News
March 7, 2026

JFB and XTEND Release Investor Materials for $1.5B Merger

Construction Owners Editorial Team

JFB Construction Holdings and XTEND have released new investor materials as part of their previously announced $1.5 billion business combination that will bring the artificial intelligence robotics company to U.S. public markets.

Courtesy: Photo by Josh Olalde on Unsplash

The companies shared a pre-recorded investor presentation featuring remarks from executives outlining the strategic vision, financial outlook and market opportunity for the combined business.

The presentation includes comments from Aviv Shapira, Chief Executive Officer and Co-Founder of XTEND, and Tal Horesh, Chief Financial Officer of XTEND, as the companies continue preparations for the planned transaction.

The merger will combine JFB Construction Holdings, a Nasdaq-listed real estate development and construction firm, with XTEND, a developer of artificial intelligence-powered robotics systems. The deal is designed to enable XTEND to pursue a U.S. public listing through a business combination with the construction company.

The materials associated with the presentation have also been filed with the U.S. Securities and Exchange Commission.

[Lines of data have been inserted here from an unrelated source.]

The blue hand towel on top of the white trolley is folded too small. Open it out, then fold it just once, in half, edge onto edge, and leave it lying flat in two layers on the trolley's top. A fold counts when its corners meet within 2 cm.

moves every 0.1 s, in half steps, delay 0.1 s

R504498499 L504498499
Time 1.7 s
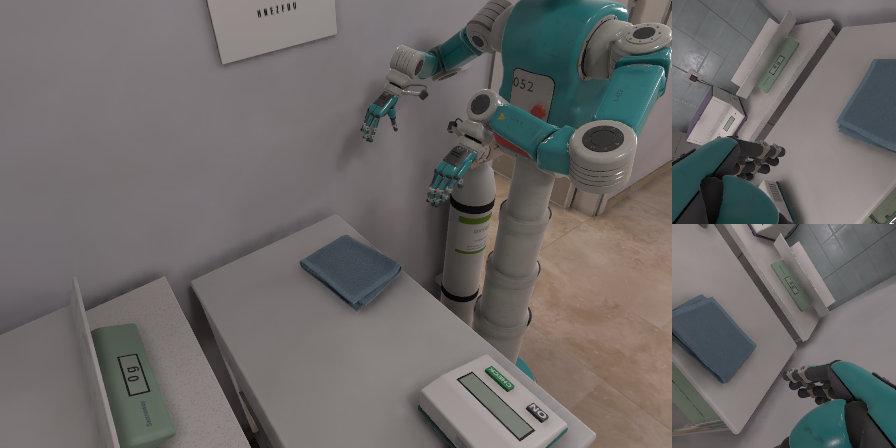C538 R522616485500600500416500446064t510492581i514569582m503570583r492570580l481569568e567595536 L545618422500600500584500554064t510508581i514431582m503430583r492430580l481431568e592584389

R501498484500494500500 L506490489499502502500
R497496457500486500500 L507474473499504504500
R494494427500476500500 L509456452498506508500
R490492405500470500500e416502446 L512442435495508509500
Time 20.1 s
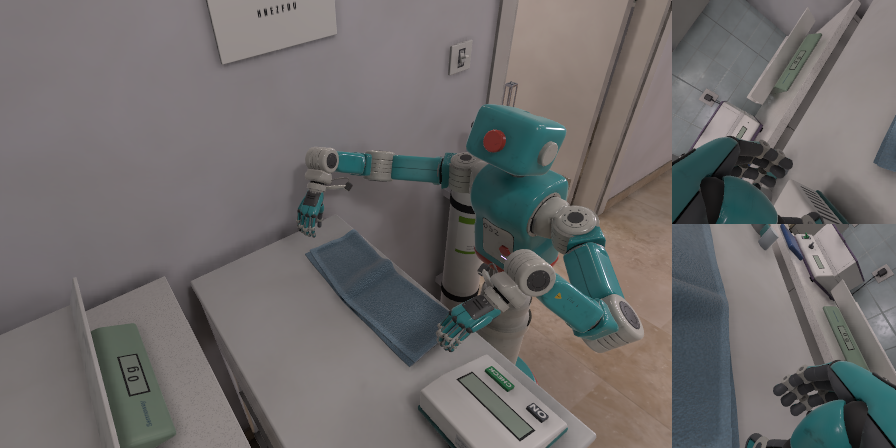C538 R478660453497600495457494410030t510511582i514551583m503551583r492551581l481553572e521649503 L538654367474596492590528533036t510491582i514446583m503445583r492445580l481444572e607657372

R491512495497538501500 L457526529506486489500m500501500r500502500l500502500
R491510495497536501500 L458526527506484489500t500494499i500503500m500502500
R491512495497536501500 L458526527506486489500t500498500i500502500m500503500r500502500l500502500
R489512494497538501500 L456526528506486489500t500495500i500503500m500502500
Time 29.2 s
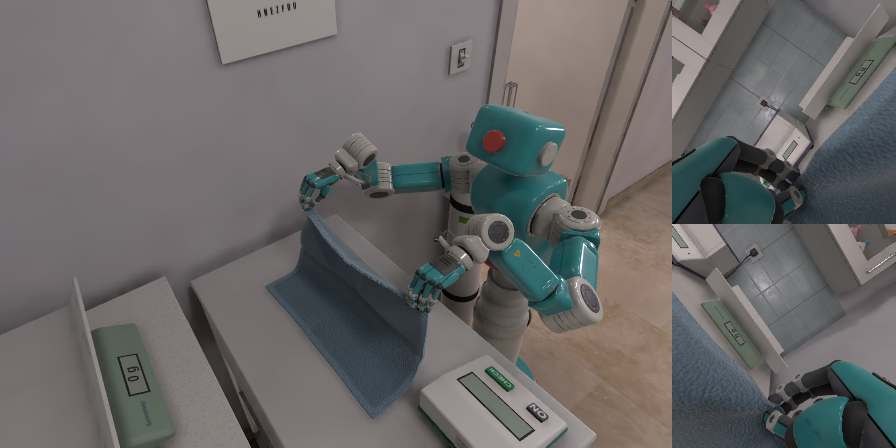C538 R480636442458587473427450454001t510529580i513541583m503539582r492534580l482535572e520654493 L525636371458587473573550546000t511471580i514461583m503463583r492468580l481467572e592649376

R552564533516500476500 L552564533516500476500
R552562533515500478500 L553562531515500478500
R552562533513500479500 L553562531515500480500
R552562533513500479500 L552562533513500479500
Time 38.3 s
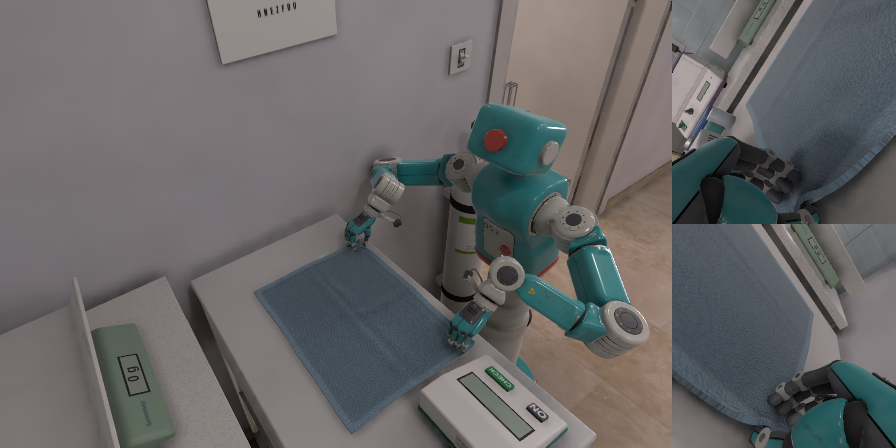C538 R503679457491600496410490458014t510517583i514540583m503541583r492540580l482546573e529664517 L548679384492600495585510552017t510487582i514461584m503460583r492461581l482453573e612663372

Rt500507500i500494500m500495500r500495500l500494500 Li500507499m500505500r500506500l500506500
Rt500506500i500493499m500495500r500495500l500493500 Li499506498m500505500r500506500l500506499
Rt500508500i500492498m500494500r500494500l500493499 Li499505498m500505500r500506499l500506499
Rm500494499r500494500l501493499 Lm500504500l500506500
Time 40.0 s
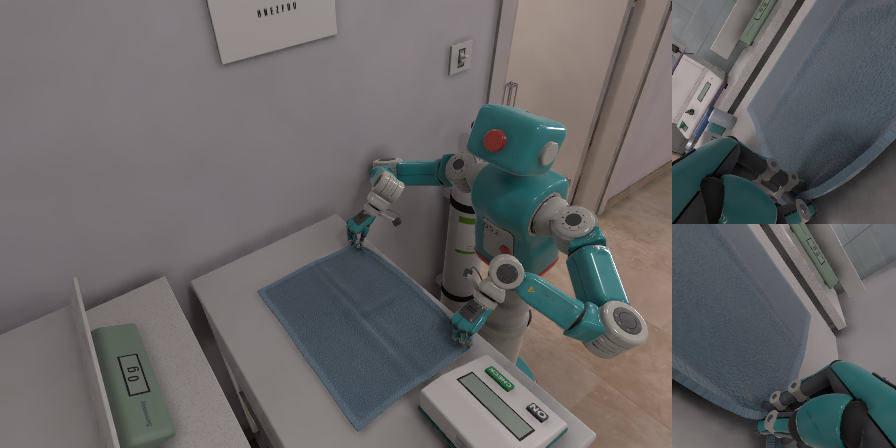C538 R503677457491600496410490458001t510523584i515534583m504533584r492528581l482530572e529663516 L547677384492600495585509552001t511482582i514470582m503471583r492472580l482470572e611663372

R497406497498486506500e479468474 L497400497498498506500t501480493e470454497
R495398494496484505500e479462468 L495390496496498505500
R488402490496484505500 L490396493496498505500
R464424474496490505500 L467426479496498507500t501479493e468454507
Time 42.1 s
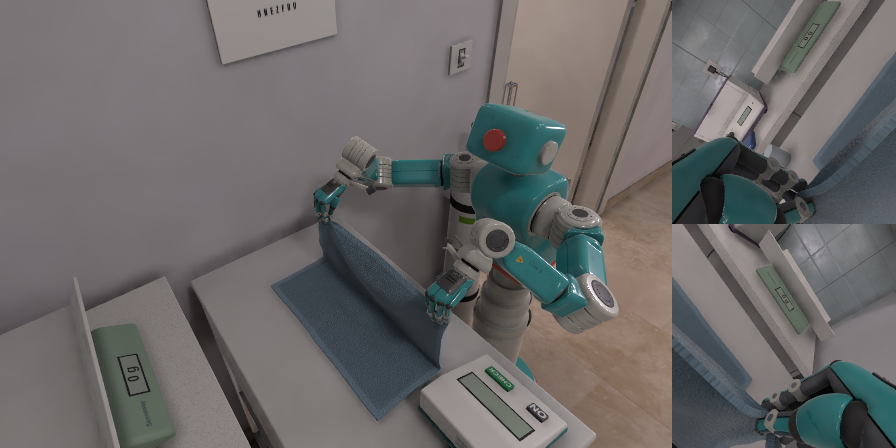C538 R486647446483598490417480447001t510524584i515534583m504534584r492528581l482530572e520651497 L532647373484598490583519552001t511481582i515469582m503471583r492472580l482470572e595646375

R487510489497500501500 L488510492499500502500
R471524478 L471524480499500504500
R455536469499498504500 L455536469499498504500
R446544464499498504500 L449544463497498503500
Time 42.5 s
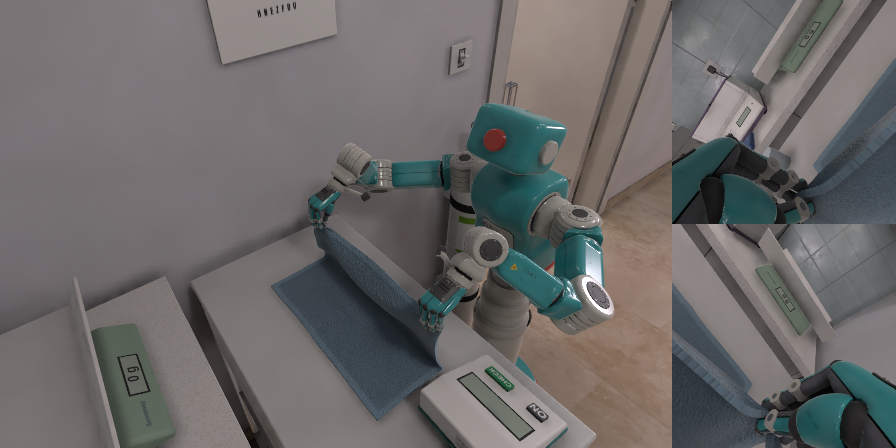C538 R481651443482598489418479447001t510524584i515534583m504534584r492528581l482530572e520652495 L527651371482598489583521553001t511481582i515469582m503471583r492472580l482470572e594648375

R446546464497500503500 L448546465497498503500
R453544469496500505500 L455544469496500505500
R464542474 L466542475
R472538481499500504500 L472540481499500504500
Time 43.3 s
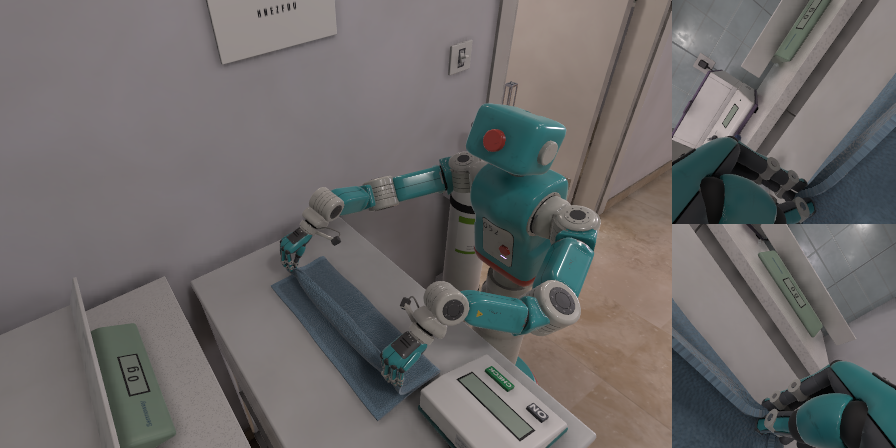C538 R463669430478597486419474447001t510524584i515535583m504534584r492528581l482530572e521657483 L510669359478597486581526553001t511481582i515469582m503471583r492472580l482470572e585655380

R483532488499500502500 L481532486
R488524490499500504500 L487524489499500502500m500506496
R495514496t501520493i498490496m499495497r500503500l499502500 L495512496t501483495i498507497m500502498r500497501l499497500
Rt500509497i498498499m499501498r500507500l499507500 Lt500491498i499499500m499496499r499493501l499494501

Combined company to operate as XTEND AI Robotics

Under the terms of the transaction, the companies will merge through an all-stock business combination with an implied acquisition value of approximately $1.5 billion.

Rather than one company acquiring the other, both organizations will combine their operations into a newly formed entity. Existing shareholders of both companies will retain equity in the combined business.

Following the closing of the deal, the new company will operate under the name XTEND AI Robotics and is expected to trade on a U.S. national securities exchange under the ticker symbol “XTND.”

The combined company is expected to establish its headquarters in Tampa, Florida once the transaction is finalized.

Robotics and AI platform targeting global security markets

XTEND develops robotics systems designed for high-risk operational environments where human exposure may be dangerous.

The company’s technology is built around its proprietary operating platform, the XTEND Operating System, commonly known as XOS. The platform allows operators to control robotic systems and drones while integrating artificial intelligence capabilities and autonomous functionality.

These systems are designed for use in defense operations, law enforcement missions and private security applications.

According to the companies, XTEND has deployed more than 10,000 systems across more than 30 countries, supporting operations for several major defense organizations.

Customers and partners include the Israel Defense Forces, the Singapore Army and the UK Ministry of Defence, along with security and law enforcement agencies in multiple countries.

The technology is intended to support human-machine collaboration, allowing operators to manage robotic platforms while minimizing risks in complex operational environments.

Pipeline and backlog signal continued growth

Investor materials released alongside the presentation highlight several key financial indicators for the robotics company.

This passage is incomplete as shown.